Automatic Differentiation

Automatic Differentiation

Hand-deriving gradients for a 100-million-parameter network is a non-starter. Every modern framework ships an automatic differentiation engine that:

  • Records each operation onto a computational graph.
  • Walks the graph in reverse to apply the chain rule.
  • Returns the gradient with respect to every input you asked about — typically the model parameters.
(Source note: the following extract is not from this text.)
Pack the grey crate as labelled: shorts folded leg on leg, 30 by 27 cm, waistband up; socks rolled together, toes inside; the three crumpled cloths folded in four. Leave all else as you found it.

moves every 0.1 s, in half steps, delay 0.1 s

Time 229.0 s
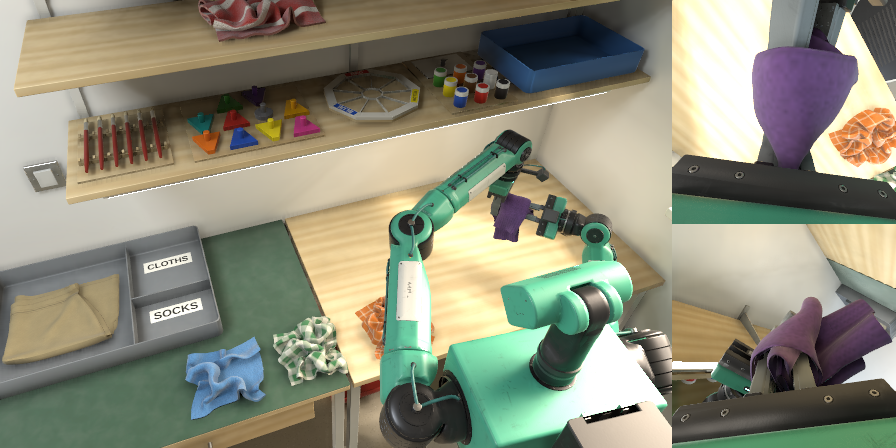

This chapter teaches the API; the rest of the book leans on it.

A worked example

We’ll differentiate

y = 2\,\mathbf{x}^\top \mathbf{x}

with respect to the column vector \mathbf{x}. The analytic gradient is \nabla_\mathbf{x} y = 4\mathbf{x} — a useful sanity-check target.

import torch
x = torch.arange(4.0)
x
tensor([0., 1., 2., 3.])

Tracking gradients

We tell the framework to track operations on x and reserve a slot for its gradient:

# Can also create x = torch.arange(4.0, requires_grad=True)
x.requires_grad_(True)
x.grad  # The gradient is None by default

Then run the forward pass — y is built from x, so the engine records the dependency:

y = 2 * torch.dot(x, x)
y
tensor(28., grad_fn=<MulBackward0>)

Backward pass

A single call walks the recorded graph backwards:

y.backward()
x.grad
tensor([ 0.,  4.,  8., 12.])

The result lands in x.grad. Compare with the analytic answer, 4\mathbf{x}:

x.grad == 4 * x
tensor([True, True, True, True])

Resetting & re-using

Gradients accumulate by default — call .zero_() (or its equivalent) before computing a fresh gradient:

x.grad.zero_()  # Reset the gradient
y = x.sum()
y.backward()
x.grad
tensor([1., 1., 1., 1.])

For non-scalar y, the engine sums up gradients computed for each output element (or you supply weights):

x.grad.zero_()
y = x * x
y.backward(gradient=torch.ones(len(y)))  # Faster: y.sum().backward()
x.grad
tensor([0., 2., 4., 6.])

Detaching from the graph

Sometimes we want a value treated as a constant in the backward pass — e.g., the auxiliary u below should not propagate gradients into x:

x.grad.zero_()
y = x * x
u = y.detach()
z = u * x

z.sum().backward()
x.grad == u
tensor([True, True, True, True])

After detach() (or stop_gradient / lax.stop_gradient), the gradient flows around the detached tensor, not through it:

x.grad.zero_()
y.sum().backward()
x.grad == 2 * x
tensor([True, True, True, True])

Gradients through control flow

Autograd doesn’t care about Python ifs and whiles — it records whichever ops actually executed. Here’s a function whose behavior depends on its input:

def f(a):
    b = a * 2
    while b.norm() < 1000:
        b = b * 2
    if b.sum() > 0:
        c = b
    else:
        c = 100 * b
    return c

The number of while iterations and the branch taken both depend on the value of a.

…it just works

Run the function on a random scalar and ask for the gradient:

a = torch.randn(size=(), requires_grad=True)
d = f(a)
d.backward()

The gradient is correct even though the path through the function is data-dependent. Here f(a) ends up linear in a along whichever branch ran, so f'(a) = f(a) / a:

a.grad == d / a
tensor(True)

Recap

  • Mark inputs as needing gradients.
  • Run the forward pass — the engine records ops.
  • backward() (or grad()) walks the graph in reverse via the chain rule.
  • Gradients accumulate; reset between iterations.
  • detach / stop_gradient to break the graph.
  • Works through arbitrary Python control flow.